There is a relativistic paradox I was introduced by a friend in Ithaca (Courtenay Footman). It involves a vehicle travelling over a ravine relativistically, so it's in the general family of ladder paradoxes. There are many ways to phrase it, but here's a simple one.
A three-car train with each car of length $L$ is travelling over a bridge across a ravine. (Assume that the couplings between cars are stiff: this train does not bend.) Unfortunately, some evil genius has precisely removed a length $6L$ of the track. The train however is relativistic, travelling at a speed such that $\gamma \approx 12$.
In the reference frame of the ground, the train should appear to be 1/24th the size of the gap, which suggests that it will fall a little and should crash into the bridge opposite.

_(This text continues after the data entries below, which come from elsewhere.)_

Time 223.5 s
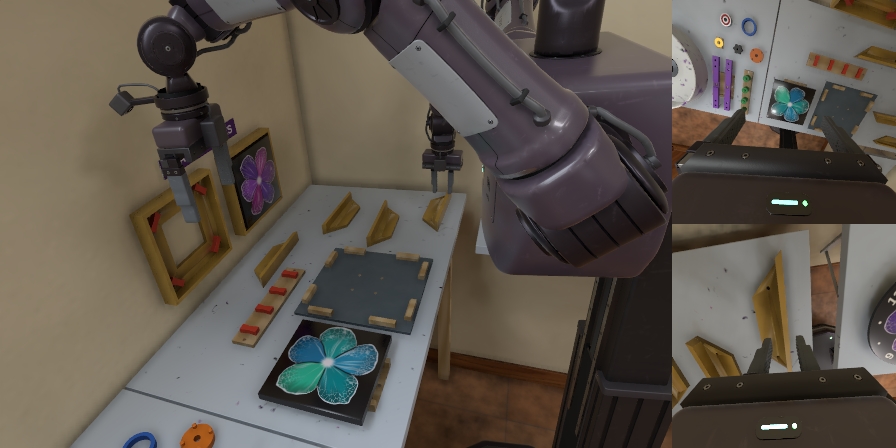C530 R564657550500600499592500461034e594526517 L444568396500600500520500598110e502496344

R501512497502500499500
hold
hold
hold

But in the reference frame of the train, each car of the train is at least twice as long as the gap and aside from the very front wheel and the very back wheel, which need to be supported by rigidity, everything is constantly well-supported. This suggests that the train makes it. Who is right?

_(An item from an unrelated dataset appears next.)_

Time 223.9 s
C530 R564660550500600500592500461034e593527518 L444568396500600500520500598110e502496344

I vaguely remember that as an undergraduate knowing only a little relativity, I trusted the train's perspective because it's at rest in that perspective, and Courtenay said that this was ultimately correct after a lot of details got resolved. But I do not remember all of these details such that I could work it out for myself. So I'm looking for some discussion that's a little more well-sourced or authoritative.
What is this paradox called, and what literature has addressed the issue?
Answer
This is Wolfgang Rindler's "grid paradox", discussed on Wikipedia here and both proposed and resolved on this PDF by Rindler. Its resolution is the exact opposite of what you're saying; if you remember being "right" then you must have instead trusted the ground's perspective, not the train's.

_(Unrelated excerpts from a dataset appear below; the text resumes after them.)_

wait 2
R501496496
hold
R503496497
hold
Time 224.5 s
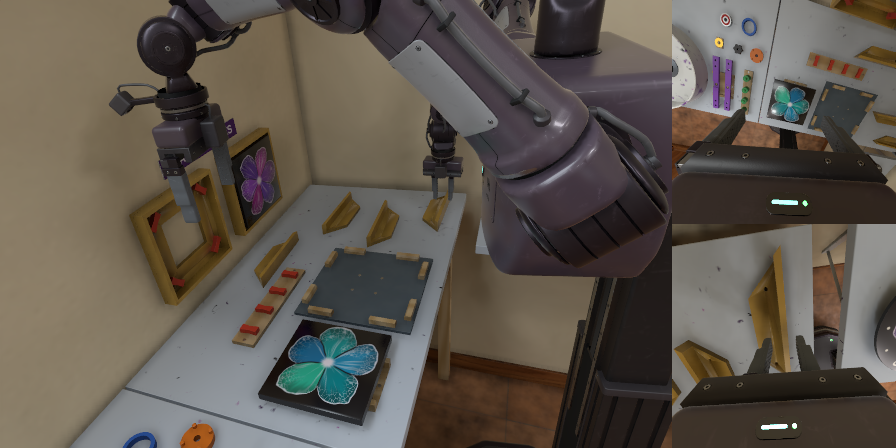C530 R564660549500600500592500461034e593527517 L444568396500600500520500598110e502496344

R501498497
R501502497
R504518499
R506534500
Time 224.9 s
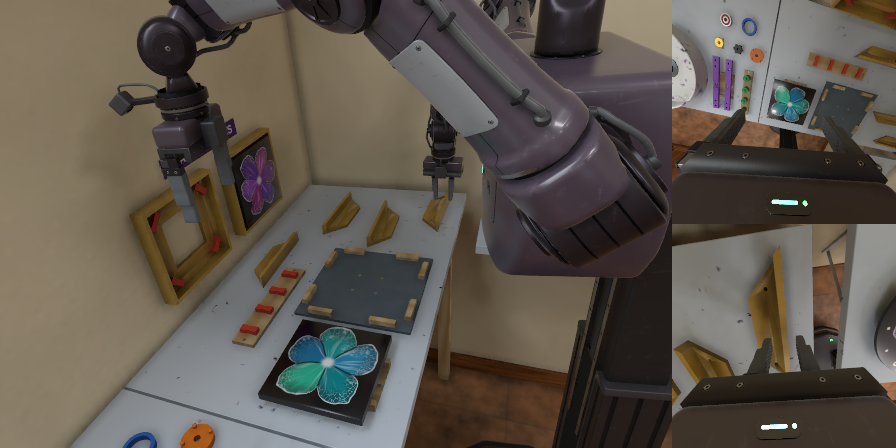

The problem is essentially that our notion of "rigid" does not continue into the relativistic framework, since it requires instantaneous information transmission. Suppose we simply have two atoms which are attached together by some potential $U(|\vec r_2 - \vec r_1|)$ with a strong minimum at a distance $a,$ maybe we can say $U(L) = \frac12 k (L - a)^2.$
In Newtonian mechanics this would create rigidity for large $k$, but in special relativity, we have a time $\tau = a/c$ during which we can manipulate the one atom without any effect on the other atom. Let us just assume that both particles have mass $m$ and are at rest in the center-of-mass frame; then we give the "right" one an instantaneous impulse $\Delta p$. Then the particles attain a spacing of $\ell = \tau\Delta p/m$ before any signal reaches the "left" one informing it about our impulse. When this happens, a powerful restoring force should draw the "left" particle forward and the "right" particle backward, and to conserve momentum we're probably going to need a field in the middle to carry the momentum as it gets transferred back and forth. The mathematics here are complicated and I don't know that I've ever actually seen the full example worked out. However, the point would be that there is a certain "flexibility" mandated by relativistic information limits, and possibly an increase in the gradient of the gravitational field due to length contraction, which might both drive the leading edge of the train to bend sharply down into the gap, causing the inevitable carnage.